Perchè le donne vittime di violenza non vengono tutelate dal sistema giudiziario

Cosa prevede la legge per gli orfani di femminicidio

Oggi la legge che tutela gli orfani di femminicidi è la numero 4 dell’11 gennaio 2018, che tutela gli orfani a causa di crimini domestici. Il provvedimento riconosce tutele processuali ed economiche ai figli minorenni e maggiorenni economicamente non autosufficienti della vittima di un omicidio commesso da:

  • il coniuge, anche legalmente separato o divorziato;
  • l'altra parte dell'unione civile, anche se l'unione è cessata;
  • una persona che è o è stata legata da relazione affettiva e stabile convivenza con la vittima.

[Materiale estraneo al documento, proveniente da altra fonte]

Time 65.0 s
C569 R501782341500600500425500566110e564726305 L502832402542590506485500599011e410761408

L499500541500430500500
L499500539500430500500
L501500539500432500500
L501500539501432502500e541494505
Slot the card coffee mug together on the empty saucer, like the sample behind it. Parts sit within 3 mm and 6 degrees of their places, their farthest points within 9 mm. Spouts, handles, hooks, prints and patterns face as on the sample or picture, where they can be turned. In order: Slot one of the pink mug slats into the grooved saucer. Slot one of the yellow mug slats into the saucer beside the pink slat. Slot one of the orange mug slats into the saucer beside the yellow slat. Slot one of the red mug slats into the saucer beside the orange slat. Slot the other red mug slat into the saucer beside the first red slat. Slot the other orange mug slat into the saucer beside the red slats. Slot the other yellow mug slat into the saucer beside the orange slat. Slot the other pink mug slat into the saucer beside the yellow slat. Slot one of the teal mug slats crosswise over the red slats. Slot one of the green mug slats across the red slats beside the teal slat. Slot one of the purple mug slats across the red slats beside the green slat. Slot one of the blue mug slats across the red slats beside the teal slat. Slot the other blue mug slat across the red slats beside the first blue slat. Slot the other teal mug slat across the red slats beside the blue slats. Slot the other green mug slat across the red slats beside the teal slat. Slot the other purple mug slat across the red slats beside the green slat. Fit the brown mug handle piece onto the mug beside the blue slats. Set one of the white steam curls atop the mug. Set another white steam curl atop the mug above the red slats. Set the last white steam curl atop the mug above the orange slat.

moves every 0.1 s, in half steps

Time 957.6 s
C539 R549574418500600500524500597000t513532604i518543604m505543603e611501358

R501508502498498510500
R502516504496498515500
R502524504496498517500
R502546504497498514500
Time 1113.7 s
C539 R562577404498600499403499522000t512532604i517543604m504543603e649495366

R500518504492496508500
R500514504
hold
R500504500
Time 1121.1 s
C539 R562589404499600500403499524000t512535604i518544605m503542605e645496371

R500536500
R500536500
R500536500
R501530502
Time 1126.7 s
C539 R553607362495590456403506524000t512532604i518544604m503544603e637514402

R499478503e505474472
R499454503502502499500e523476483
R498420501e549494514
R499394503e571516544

La legge consente ai figli della vittima l'accesso al patrocinio a spese dello Stato, a prescindere dai limiti di reddito. La norma anticipa anche il più possibile la liquidazione del danno patito dalle vittime del reato, modificando la provvisionale, cioè la somma di denaro liquidata dal giudice in favore della parte danneggiata, come anticipo sull'importo integrale che le spetterà in via definitiva. Nella maggioranza, gli interventi sono di carattere economico. Al netto di questo:

  • demandano a Stato, regioni e autonomie locali il compito di promuovere e organizzare forme di assistenza delle vittime, di promuovere servizi informativi, assistenziali e di consulenza; di predisporre misure per garantire il diritto allo studio e all'avviamento al lavoro per i figli delle vittime di crimini domestici;
  • prevedono che i figli delle vittime del reato di omicidio in ambito domestico abbiano diritto ad assistenza medico psicologica gratuita e siano esenti dalla partecipazione alla spesa per ogni tipo di prestazione sanitaria e farmaceutica;

Poca cosa rispetto a ciò che, secondo gli esperti, servirebbe per chi ha visto il proprio padre uccidere la propria madre. Soprattutto serve un programma nazionale e integrato, evitando di lasciare questo tipo di azioni all’arbitro dei vari enti locali, creando così interventi a macchia di leopardo.